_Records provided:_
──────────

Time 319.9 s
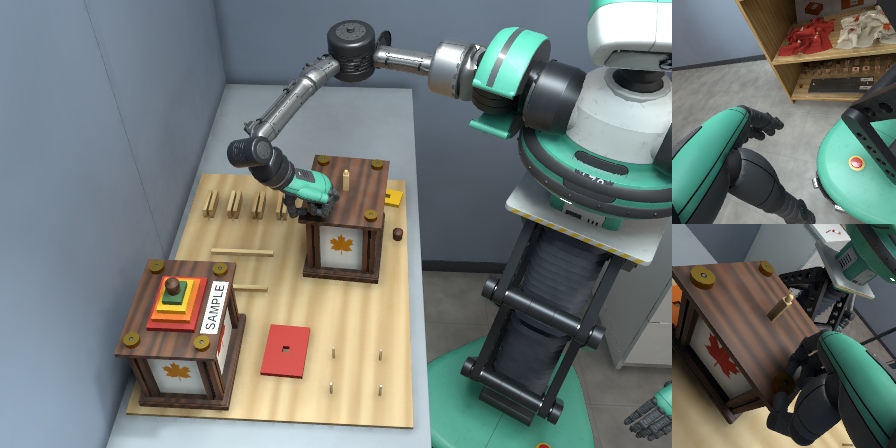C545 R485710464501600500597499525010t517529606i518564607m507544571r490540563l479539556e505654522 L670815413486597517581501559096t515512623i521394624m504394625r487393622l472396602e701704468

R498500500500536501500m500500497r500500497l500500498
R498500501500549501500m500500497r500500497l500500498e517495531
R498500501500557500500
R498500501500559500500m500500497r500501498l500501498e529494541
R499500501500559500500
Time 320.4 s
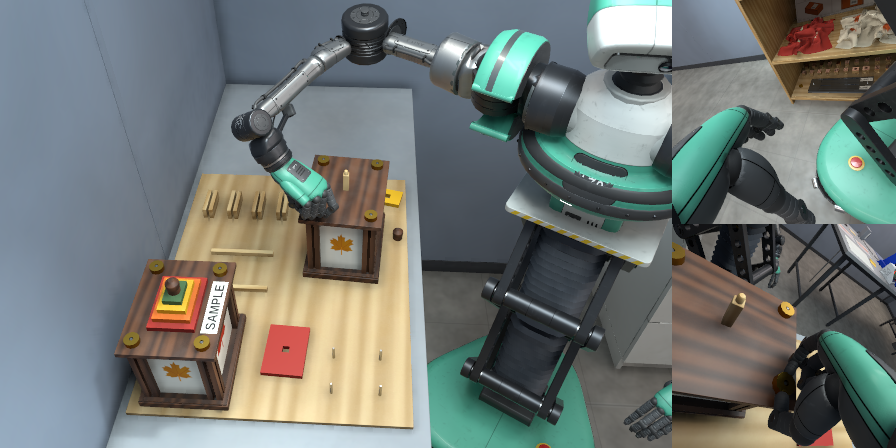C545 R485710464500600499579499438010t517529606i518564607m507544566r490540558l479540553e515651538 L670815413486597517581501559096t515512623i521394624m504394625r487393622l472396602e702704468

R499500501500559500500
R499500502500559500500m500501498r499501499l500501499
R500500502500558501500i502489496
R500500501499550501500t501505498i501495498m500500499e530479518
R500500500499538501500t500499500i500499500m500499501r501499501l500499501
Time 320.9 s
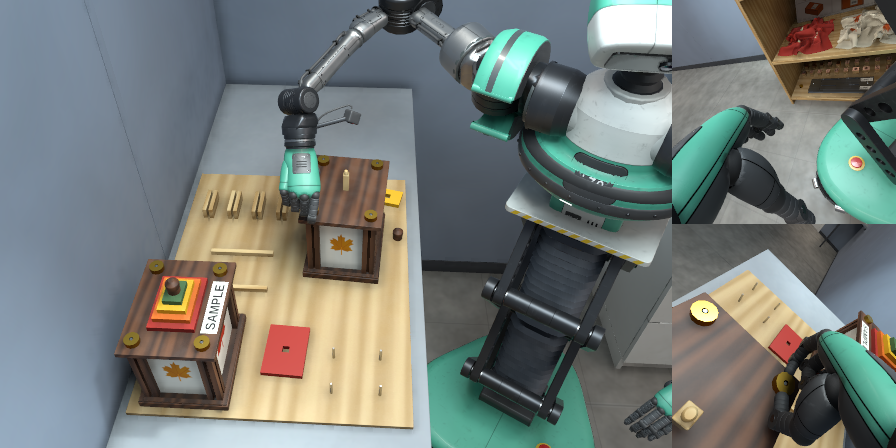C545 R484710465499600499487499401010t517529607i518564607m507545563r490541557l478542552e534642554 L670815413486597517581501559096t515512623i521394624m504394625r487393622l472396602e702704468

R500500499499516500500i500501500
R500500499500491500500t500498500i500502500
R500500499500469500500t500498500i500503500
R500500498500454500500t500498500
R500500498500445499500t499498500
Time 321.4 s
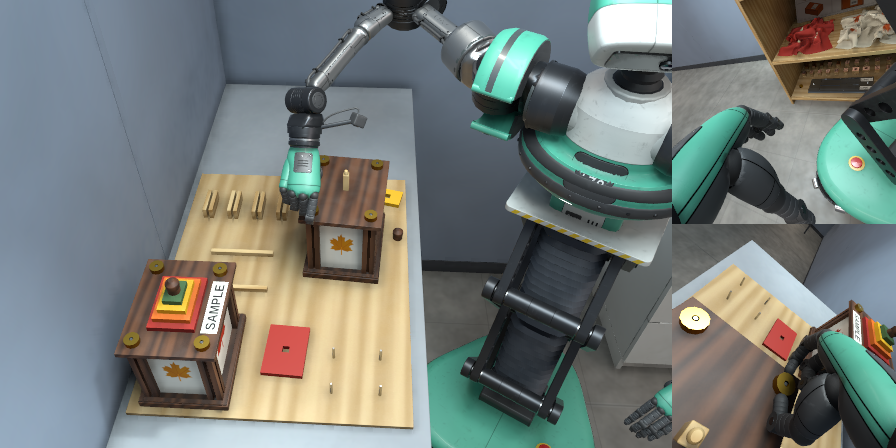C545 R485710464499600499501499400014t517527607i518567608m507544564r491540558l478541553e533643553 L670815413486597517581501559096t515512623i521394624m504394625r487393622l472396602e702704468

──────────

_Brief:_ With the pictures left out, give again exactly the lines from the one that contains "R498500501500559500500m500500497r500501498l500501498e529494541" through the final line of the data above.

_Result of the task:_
R498500501500559500500m500500497r500501498l500501498e529494541
R499500501500559500500
Time 320.4 s
C545 R485710464500600499579499438010t517529606i518564607m507544566r490540558l479540553e515651538 L670815413486597517581501559096t515512623i521394624m504394625r487393622l472396602e702704468

R499500501500559500500
R499500502500559500500m500501498r499501499l500501499
R500500502500558501500i502489496
R500500501499550501500t501505498i501495498m500500499e530479518
R500500500499538501500t500499500i500499500m500499501r501499501l500499501
Time 320.9 s
C545 R484710465499600499487499401010t517529607i518564607m507545563r490541557l478542552e534642554 L670815413486597517581501559096t515512623i521394624m504394625r487393622l472396602e702704468

R500500499499516500500i500501500
R500500499500491500500t500498500i500502500
R500500499500469500500t500498500i500503500
R500500498500454500500t500498500
R500500498500445499500t499498500
Time 321.4 s
C545 R485710464499600499501499400014t517527607i518567608m507544564r491540558l478541553e533643553 L670815413486597517581501559096t515512623i521394624m504394625r487393622l472396602e702704468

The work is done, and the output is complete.